Googly Eyes

Letting $R$ be the (upper) point of intersection of the two circles as shown in the diagram, we see that, by symmetry, $\angle ABR = \angle BAR = \alpha$ , (since the two circles have the same radius). Thus $\angle ARB = \pi - 2\alpha$ , and so $\angle BRP = 2\alpha$ .

Since $\Delta BRP$ is isosceles with $BR = BP$ we have that $\angle BPR = \angle BRP = 2\alpha$ , and so $\angle PBR = \pi - 4\alpha$ .

Finally, $\beta = \pi - \angle PBR - \angle ABR = \pi - (\pi - 4\alpha) - \alpha = 3\alpha.$

Thus $\boxed{\beta = 3\alpha}$ is the correct option.

Join RB

Since AR = BR

Then angle RAB = angle RBA ..................................... (1)

angle PRB = angle RAB + angle RBA ......... (exterior angle of triangle ARB)

From (1)

angle PRB = 2 angle RAB = 2 angle (alfa) ................(2)

Since BR = BP

Then

angle PRB = angle P

Then , from (2)

angle P = 2 angle (alfa) .................................................(3)

In triangle APB

angle (beta) = angle P + angle (alfa).

Using (3), then

angle (beta) = 3 angle (alfa)

If BR is radius, we make the triangle ARB with the angles A, A, H. Then we have the triangle BRP, which have the angles T, T and Y. So: B+A+Y=180. A+A+H = 180. T+H = 180. T+T+Y= 180. Then, if 2A+H = 180 and T+H=180, 2A = T. Then 4A+Y= 180 and A +B+Y = 180. Concluing, 3A=B

This is perhaps a solution that could be used in a competition under time pressure. Under no circumstances can it be used in a proof of any sort.

In the problem, we are only given information about the circles having the same radius R, which means that the side lengths and angles may be subject to change. Therefore, point P can be moved along the circumference such that PB forms a right angle with AB without changing the problem.

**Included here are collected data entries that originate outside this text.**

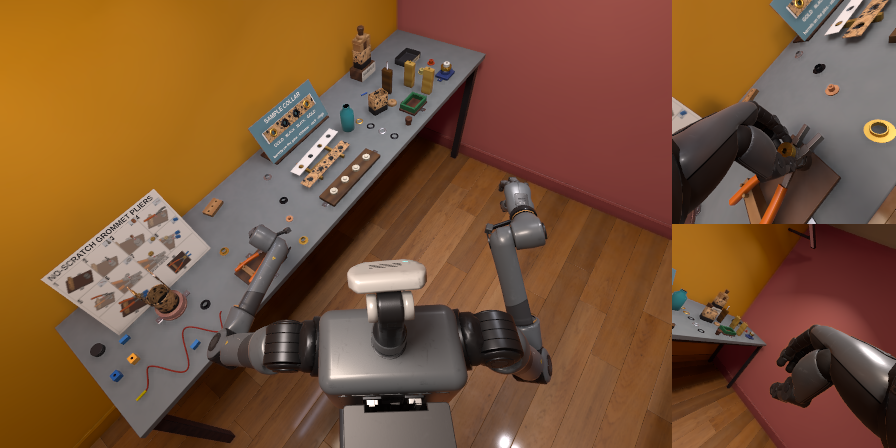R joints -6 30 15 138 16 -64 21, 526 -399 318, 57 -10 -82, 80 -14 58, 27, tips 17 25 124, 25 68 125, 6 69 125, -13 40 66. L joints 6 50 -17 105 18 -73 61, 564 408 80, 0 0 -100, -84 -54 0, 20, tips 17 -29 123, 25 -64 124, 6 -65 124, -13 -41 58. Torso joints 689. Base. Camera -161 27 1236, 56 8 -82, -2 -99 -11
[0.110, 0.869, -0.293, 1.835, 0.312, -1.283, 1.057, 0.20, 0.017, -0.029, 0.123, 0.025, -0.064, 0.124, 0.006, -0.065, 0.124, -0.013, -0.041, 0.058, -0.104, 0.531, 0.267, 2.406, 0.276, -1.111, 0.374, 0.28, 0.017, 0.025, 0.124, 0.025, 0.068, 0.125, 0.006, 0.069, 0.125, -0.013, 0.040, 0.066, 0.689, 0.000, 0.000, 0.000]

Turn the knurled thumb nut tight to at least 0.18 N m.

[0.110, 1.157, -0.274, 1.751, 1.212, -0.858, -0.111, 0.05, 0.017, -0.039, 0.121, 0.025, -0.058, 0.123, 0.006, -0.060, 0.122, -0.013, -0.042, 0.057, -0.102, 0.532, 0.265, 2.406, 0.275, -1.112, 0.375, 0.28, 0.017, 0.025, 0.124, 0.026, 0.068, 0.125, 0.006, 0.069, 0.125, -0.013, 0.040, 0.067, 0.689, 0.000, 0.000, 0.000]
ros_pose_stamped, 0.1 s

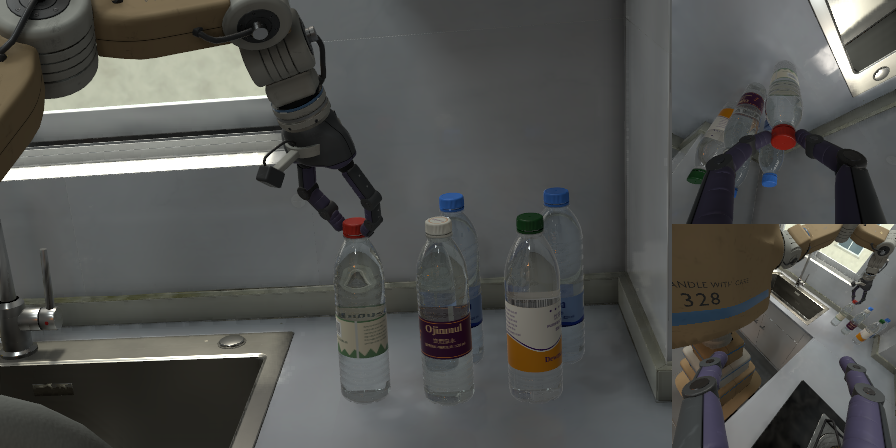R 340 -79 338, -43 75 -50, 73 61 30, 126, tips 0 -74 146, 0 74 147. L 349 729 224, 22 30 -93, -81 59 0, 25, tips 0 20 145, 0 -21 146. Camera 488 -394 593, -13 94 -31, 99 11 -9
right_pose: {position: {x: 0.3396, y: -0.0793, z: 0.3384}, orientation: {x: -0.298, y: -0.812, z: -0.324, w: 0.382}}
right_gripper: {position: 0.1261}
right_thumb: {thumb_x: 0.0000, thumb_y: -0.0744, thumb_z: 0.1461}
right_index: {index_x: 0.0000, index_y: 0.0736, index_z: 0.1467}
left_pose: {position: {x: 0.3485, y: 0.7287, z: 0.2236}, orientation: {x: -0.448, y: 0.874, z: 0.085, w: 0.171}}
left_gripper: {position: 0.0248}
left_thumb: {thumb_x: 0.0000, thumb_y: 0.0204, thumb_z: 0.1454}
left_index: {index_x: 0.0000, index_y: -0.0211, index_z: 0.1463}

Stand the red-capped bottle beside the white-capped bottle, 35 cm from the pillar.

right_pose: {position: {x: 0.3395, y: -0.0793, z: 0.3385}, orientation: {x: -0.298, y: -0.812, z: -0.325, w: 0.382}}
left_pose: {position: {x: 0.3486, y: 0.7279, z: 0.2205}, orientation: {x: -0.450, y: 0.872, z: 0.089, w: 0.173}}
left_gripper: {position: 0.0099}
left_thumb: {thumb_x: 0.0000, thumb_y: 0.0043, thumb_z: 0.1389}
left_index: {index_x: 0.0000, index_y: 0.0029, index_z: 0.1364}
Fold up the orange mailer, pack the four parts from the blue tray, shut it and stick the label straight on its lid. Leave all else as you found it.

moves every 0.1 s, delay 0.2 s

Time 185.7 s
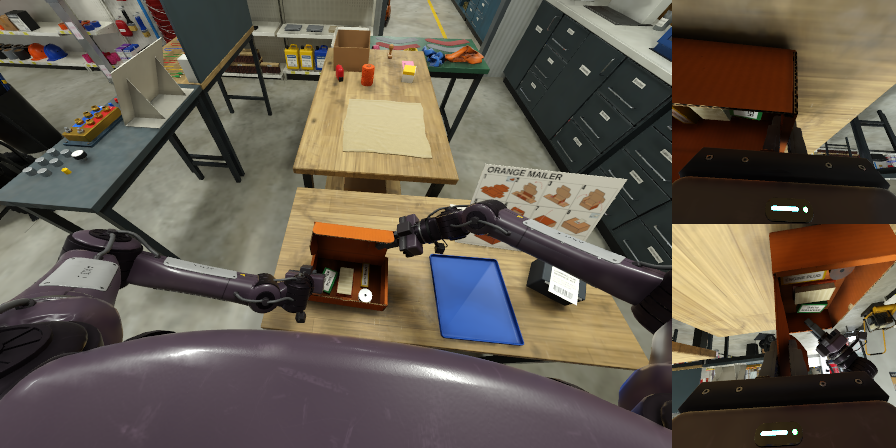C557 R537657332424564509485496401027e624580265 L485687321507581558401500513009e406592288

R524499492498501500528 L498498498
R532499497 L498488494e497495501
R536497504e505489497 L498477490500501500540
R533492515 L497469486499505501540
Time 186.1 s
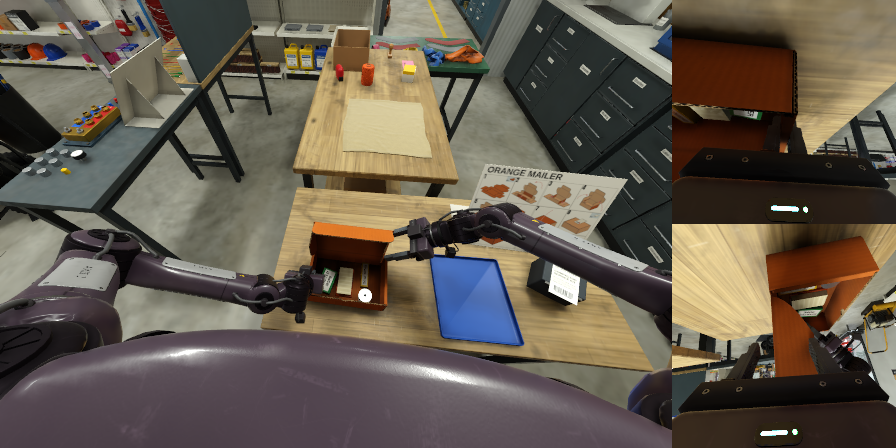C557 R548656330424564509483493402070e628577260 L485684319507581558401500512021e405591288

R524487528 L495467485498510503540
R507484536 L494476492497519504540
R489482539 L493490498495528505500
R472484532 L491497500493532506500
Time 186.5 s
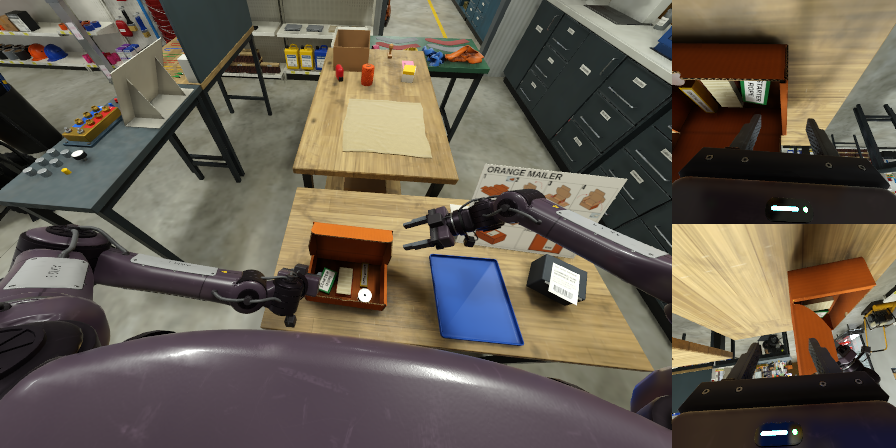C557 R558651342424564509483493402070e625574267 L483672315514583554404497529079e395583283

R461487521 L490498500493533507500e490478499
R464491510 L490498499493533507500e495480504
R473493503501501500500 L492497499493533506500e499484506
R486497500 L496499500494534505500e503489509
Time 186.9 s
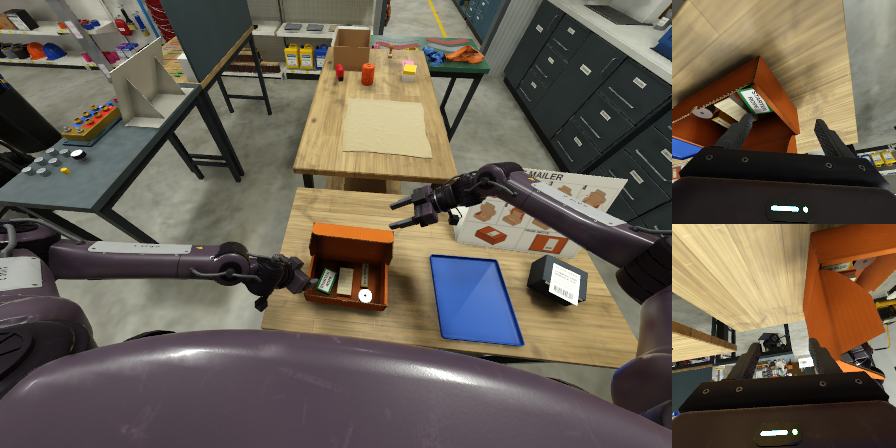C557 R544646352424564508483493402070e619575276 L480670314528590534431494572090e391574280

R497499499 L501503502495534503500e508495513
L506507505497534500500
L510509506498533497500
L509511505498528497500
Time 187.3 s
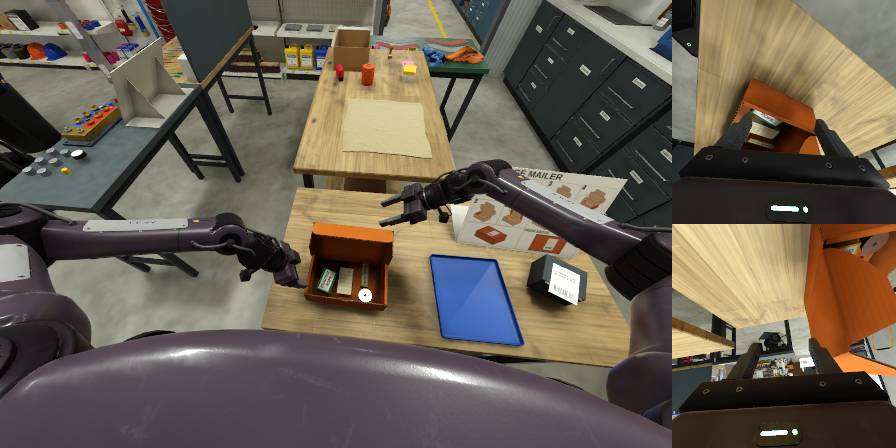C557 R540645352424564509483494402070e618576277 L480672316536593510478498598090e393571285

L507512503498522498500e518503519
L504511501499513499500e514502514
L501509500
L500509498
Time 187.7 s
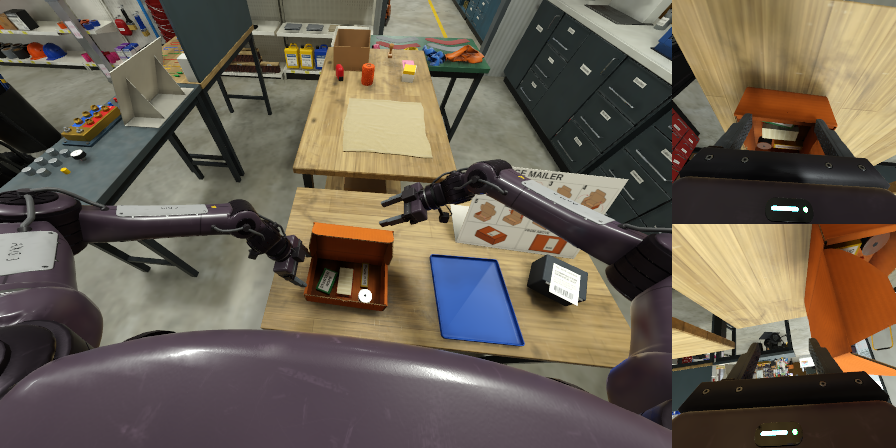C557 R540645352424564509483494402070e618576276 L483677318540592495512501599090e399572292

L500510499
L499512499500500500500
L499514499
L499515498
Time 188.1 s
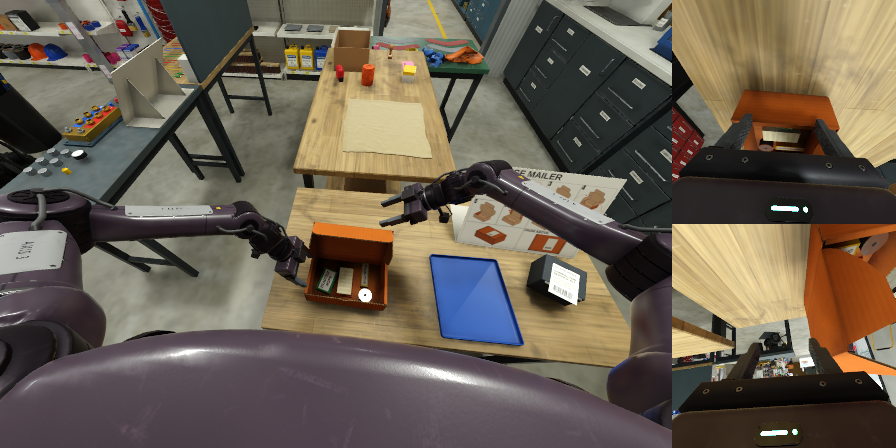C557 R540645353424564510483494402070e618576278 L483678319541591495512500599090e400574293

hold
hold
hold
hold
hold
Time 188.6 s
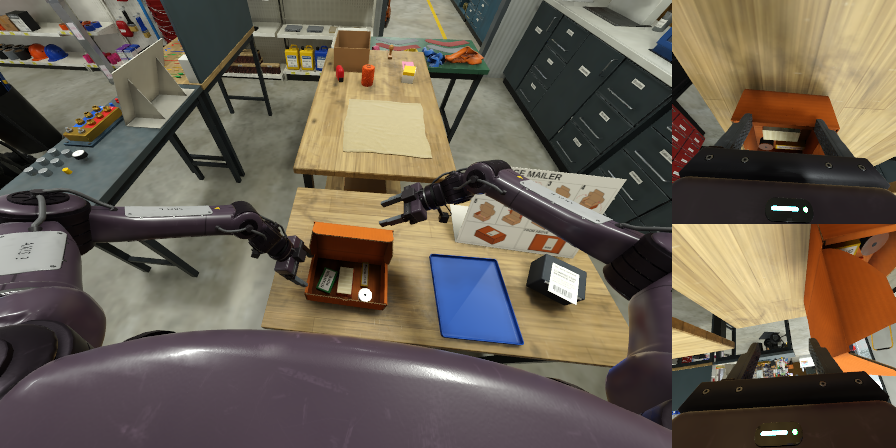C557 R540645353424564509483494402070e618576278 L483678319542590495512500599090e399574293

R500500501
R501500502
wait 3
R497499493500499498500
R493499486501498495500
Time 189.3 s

We can label the second point of intersection T, so the points of intersection are R and T. The circles can be moved such that RT = R, or the radii of the circles, creating equilateral triangle ART. And voila, we have 30-60-90 triangle APB, making beta 90 degrees and alpha 30, so beta = 3 alpha.

From the figure, let angle RPB = x, We know that Beta is the exterior angle so Beta=x+Alpha. ---------(1) Draw a line from B to R, We know BR = BP, therefore angles BRP = BPR = x, angle BRP is ext angle, therefore x = alpha + alpha, x=2alpha ------(2) substitue eqn (2) in (1) Beta = three alpha

simply putting the THEOREM. we know the THEOREM that "in a circle an angle (A) is made by any arch of circle at centre then it is twice (A=2B) of an angle (A) formed on circumference of that circle." BUT Here is little modification, if two Circles of same Radii are intersect in such a way that a TRIANGLE is formed and going through their RADII and one side of triangle is passes through their INTERSECTION POINT. then the arch of one circle makes an angle(B) at CENTRE of SAME Circle. and same arch makes an angle at other's centre and is equal to 3 times of angle at first circle's centre(B=3A). this is also a THEOREM.